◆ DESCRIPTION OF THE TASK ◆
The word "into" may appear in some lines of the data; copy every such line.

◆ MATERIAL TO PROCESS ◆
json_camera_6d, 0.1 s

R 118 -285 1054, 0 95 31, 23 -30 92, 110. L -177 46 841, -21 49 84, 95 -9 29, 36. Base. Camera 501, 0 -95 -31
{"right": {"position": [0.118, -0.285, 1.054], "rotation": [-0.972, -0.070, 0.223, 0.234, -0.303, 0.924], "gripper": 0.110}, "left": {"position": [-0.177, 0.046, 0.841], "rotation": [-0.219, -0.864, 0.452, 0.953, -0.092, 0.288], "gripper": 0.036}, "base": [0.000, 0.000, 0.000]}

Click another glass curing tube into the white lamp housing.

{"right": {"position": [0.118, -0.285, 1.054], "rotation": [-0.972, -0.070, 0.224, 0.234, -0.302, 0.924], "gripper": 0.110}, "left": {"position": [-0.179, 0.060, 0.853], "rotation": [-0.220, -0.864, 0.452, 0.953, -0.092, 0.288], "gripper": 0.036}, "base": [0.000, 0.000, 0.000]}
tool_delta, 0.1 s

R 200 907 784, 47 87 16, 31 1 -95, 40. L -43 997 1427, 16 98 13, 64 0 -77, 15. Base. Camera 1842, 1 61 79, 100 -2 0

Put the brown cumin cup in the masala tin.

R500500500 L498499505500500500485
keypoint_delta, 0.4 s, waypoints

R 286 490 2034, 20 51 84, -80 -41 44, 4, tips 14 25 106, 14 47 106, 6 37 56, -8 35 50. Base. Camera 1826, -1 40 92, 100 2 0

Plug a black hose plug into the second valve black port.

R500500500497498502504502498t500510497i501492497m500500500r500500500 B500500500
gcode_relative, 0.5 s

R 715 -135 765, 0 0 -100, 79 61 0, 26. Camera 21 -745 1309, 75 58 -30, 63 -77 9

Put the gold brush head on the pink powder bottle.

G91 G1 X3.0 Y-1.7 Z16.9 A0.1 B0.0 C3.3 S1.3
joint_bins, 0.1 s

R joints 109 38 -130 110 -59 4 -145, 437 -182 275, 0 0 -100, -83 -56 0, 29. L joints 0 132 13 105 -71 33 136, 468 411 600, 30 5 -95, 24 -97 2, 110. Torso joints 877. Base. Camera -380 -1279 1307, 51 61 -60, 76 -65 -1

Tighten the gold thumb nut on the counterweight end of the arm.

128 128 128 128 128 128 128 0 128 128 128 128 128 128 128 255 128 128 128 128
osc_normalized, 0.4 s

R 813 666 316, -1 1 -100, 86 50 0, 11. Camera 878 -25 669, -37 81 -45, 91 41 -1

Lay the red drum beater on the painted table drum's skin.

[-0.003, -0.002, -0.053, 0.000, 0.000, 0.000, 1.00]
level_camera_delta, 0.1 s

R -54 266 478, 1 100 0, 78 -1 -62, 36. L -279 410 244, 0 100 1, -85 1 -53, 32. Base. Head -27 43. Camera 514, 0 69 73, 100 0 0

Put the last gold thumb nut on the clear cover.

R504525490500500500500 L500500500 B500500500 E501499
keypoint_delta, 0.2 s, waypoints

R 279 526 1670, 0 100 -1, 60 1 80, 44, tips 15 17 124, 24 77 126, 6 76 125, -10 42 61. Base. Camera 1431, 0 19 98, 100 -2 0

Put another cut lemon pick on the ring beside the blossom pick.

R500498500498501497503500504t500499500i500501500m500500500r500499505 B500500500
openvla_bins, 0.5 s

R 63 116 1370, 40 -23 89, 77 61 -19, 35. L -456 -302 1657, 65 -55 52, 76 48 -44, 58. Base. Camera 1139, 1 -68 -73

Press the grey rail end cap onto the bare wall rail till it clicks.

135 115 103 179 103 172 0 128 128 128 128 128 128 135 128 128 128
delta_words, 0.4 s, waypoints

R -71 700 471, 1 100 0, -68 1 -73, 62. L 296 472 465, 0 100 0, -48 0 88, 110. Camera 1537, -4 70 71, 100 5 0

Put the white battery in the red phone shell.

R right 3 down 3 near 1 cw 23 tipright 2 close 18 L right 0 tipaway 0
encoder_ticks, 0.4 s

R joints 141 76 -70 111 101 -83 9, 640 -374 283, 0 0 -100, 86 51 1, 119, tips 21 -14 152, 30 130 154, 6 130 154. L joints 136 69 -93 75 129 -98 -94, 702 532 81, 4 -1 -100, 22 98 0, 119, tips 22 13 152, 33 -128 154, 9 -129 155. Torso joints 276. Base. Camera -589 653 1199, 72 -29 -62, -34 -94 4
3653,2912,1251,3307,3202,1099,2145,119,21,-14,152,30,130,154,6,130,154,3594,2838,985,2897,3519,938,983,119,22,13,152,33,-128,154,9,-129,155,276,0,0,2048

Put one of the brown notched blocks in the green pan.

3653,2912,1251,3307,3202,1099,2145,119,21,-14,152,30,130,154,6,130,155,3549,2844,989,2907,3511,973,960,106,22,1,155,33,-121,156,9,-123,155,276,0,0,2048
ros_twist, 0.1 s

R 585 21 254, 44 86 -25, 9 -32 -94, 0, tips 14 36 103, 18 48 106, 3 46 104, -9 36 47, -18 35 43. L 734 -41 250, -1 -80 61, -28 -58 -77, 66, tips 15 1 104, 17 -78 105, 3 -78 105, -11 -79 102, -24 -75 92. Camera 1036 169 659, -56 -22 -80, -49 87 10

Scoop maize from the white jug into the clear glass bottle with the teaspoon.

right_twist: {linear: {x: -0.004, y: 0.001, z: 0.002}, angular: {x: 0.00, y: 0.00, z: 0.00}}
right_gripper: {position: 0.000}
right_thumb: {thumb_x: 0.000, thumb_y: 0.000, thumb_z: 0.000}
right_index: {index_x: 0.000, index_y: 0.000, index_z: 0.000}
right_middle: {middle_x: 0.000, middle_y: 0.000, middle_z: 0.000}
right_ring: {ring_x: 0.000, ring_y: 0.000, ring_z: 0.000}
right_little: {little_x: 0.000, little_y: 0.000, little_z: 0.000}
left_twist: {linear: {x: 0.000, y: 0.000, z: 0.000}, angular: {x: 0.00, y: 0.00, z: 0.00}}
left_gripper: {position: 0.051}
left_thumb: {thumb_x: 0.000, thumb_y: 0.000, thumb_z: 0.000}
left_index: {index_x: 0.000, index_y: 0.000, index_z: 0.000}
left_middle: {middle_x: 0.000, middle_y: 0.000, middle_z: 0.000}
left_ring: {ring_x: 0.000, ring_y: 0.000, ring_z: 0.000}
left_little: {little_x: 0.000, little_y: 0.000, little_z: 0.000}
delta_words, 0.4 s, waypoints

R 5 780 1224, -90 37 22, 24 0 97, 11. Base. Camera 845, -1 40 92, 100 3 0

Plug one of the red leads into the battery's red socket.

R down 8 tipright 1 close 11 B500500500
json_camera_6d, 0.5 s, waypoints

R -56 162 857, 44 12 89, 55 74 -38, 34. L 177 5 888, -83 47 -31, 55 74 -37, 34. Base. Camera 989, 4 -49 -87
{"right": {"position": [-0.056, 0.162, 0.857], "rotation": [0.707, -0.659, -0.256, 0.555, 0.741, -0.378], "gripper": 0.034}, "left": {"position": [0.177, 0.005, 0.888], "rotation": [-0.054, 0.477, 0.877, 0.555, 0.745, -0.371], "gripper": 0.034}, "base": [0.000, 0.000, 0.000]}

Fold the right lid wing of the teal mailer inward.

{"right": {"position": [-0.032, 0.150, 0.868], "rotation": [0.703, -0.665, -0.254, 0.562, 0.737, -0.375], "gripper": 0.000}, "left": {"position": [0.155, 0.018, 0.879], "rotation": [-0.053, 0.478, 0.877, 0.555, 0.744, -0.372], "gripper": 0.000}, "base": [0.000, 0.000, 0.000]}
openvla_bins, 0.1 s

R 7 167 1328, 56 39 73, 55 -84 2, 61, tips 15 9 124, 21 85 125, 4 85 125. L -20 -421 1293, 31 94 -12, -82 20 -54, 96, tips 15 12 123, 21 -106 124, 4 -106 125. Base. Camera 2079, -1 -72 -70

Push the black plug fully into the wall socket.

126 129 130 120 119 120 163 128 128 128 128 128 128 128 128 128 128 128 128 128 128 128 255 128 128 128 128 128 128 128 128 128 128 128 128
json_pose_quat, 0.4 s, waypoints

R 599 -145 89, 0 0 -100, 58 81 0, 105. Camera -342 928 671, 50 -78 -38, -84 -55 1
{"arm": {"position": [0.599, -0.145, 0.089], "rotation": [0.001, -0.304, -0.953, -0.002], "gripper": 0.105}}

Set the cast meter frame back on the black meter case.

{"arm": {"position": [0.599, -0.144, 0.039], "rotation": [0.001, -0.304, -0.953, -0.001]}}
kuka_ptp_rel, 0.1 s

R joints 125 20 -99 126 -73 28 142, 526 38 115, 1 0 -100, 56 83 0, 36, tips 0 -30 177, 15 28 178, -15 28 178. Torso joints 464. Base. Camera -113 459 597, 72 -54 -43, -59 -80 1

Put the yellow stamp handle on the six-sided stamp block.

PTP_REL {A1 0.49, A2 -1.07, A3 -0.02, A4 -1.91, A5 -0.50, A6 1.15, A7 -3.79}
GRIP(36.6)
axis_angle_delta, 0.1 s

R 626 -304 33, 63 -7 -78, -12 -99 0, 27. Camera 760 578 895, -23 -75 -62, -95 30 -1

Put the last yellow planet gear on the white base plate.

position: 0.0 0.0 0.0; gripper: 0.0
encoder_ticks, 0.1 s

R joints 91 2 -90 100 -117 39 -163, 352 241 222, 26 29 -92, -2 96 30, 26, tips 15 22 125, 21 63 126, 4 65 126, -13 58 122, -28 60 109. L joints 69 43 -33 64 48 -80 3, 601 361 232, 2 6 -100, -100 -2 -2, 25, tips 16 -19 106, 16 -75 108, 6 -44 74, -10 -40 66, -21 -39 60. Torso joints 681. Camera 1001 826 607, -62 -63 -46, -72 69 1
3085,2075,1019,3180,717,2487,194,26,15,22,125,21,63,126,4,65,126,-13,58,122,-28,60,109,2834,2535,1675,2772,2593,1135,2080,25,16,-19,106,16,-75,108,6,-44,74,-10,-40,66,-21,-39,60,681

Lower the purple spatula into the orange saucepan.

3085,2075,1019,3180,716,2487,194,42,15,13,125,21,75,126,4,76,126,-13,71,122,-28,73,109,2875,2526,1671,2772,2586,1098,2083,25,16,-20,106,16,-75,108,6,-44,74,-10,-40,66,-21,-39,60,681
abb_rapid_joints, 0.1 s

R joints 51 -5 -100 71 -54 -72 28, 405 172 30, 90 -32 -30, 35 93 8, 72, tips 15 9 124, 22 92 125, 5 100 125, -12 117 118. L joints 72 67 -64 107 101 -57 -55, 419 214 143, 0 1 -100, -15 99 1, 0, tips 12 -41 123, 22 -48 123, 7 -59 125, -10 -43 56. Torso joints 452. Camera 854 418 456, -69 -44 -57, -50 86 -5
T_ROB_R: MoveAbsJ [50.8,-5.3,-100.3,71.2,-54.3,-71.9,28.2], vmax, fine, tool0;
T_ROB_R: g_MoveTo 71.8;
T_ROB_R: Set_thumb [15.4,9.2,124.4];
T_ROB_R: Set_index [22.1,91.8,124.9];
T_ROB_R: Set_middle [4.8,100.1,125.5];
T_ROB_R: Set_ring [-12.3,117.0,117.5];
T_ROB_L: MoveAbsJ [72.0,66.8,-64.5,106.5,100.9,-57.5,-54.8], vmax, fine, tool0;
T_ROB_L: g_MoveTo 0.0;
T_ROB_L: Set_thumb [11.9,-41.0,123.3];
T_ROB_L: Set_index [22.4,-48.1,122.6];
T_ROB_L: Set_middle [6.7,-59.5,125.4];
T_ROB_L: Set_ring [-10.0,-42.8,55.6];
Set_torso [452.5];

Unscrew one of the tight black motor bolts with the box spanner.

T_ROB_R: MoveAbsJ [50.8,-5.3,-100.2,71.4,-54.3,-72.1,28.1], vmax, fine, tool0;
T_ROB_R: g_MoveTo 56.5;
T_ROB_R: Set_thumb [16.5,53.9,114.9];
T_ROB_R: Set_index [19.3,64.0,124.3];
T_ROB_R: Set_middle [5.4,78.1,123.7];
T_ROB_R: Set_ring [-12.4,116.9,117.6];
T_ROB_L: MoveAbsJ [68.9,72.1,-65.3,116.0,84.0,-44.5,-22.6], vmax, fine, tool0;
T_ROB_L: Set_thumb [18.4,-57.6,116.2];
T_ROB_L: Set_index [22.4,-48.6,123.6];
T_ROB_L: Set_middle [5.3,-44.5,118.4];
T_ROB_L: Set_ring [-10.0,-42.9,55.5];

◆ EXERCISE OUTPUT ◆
Click another glass curing tube into the white lamp housing.
Plug a black hose plug into the second valve black port.
Scoop maize from the white jug into the clear glass bottle with the teaspoon.
Plug one of the red leads into the battery's red socket.
Push the black plug fully into the wall socket.
Lower the purple spatula into the orange saucepan.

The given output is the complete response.